I am trying to verify if the knowledge data matches the prompt given by the user.
Backstory: -

  1. I am using smollm2 from ollama as my main llm and langchain/crewai as my main farmwork
  2. I have a custom-built tool that searches google and returns web url's based on the search query produced from the user's prompt.
  3. These web url's and the content within will be the main data source for the llm to give an answer.

My main question is how do i verify if the data source matches the prompt given by the user.

My solutions (not that great): -

  1. Created a tool using smollm2 to verify the context of the data source and the prompt: Very ambiguous results
  2. Tried similarity scores using embedding models: varying scores, unable to set a threshold

Pls do feel free to share your ideas or thought processes.
Thanks in advance!

errant bison
#

some help pls

gleaming rapids
errant bison
gleaming rapids
errant bison
#

Tried it (mentioned above), got very poor results.

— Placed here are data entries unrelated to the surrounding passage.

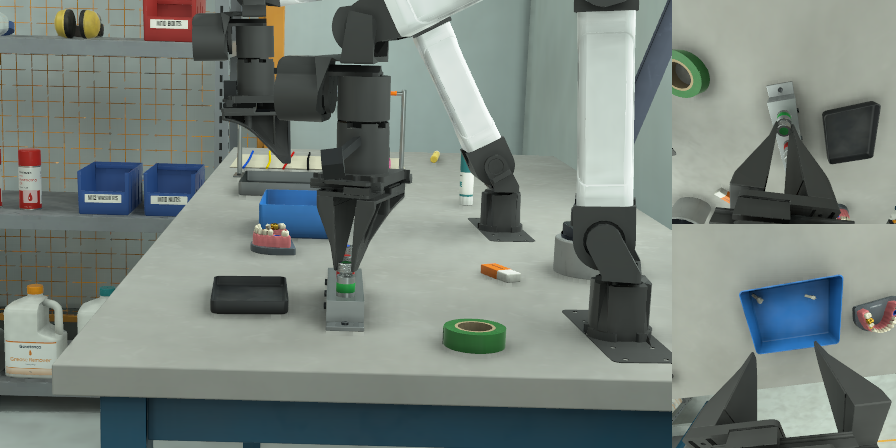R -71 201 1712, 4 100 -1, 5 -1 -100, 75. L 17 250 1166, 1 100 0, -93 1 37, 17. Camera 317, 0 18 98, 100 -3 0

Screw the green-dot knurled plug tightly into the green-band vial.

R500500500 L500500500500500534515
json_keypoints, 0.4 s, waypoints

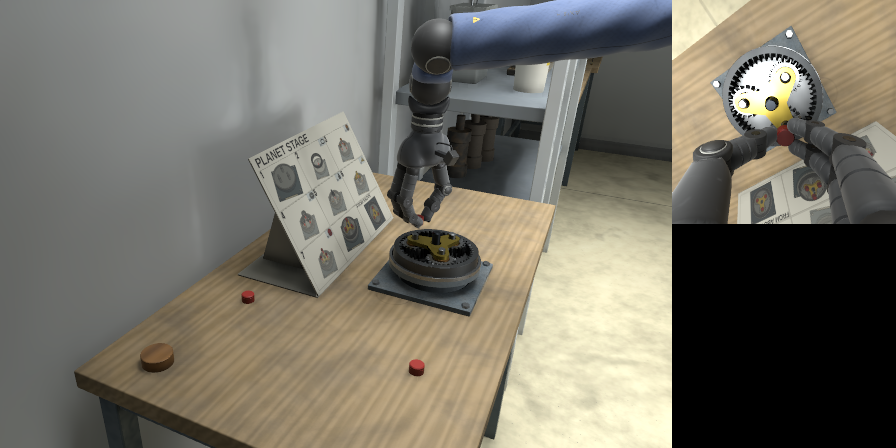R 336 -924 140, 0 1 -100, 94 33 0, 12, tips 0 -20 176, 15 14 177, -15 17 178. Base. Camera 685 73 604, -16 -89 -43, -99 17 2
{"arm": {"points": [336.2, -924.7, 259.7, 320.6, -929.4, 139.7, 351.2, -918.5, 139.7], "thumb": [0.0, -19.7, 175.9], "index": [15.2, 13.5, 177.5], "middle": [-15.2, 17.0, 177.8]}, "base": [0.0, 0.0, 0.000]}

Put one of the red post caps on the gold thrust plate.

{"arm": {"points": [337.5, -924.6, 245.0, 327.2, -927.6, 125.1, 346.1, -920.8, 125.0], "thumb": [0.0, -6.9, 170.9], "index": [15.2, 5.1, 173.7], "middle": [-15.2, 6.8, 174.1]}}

This is the template I have used:-
verifier_template = """
You are an expert at verifying data based on the given input sentence.

Sentence: {input_sentence}

First, extract the context from the sentence. Next, analyze the provided data.

Data: {data}

Verify if the data aligns with the concept extracted from the sentence. Be precise and accurate in your evaluation.

Respond in either "Yes" or "No." Explain your thought process.

"""

gleaming rapids
# errant bison Tried it (mentioned above), got very poor results. This is the template I have ...

You don't need to call a LLM separately to filter out irrelevant information. In a RAG based approach, you can use a single system prompt. For example:

Using the relevant information from knowledge base, respond to the user's query. 

Knowledge Base:
"""
{knowledge_base}
"""

User's Query:
"""
{user_query}
"""

However, if you still wish to use a separate LLM call to filter out irrelevant information, we can enhance the prompt by employing a relevance scale (1 to 10) instead of a binary output (Yes/No). This allows the LLM to more effectively articulate the relevance between the data and the sentence. We can subsequently establish a threshold based on preliminary tests. For instance:

You are an expert at verifying data based on the given input sentence.

Sentence: {input_sentence}

First, extract the context from the sentence. Next, analyze the provided data.

Data: {data}

Verify if the data aligns with the concept extracted from the sentence. Be precise and accurate in your evaluation.

Output a relevance score from 1 to 10. Where 10 signifies the highest relevance and 1 denotes the lowest relevance. Explain your reasoning.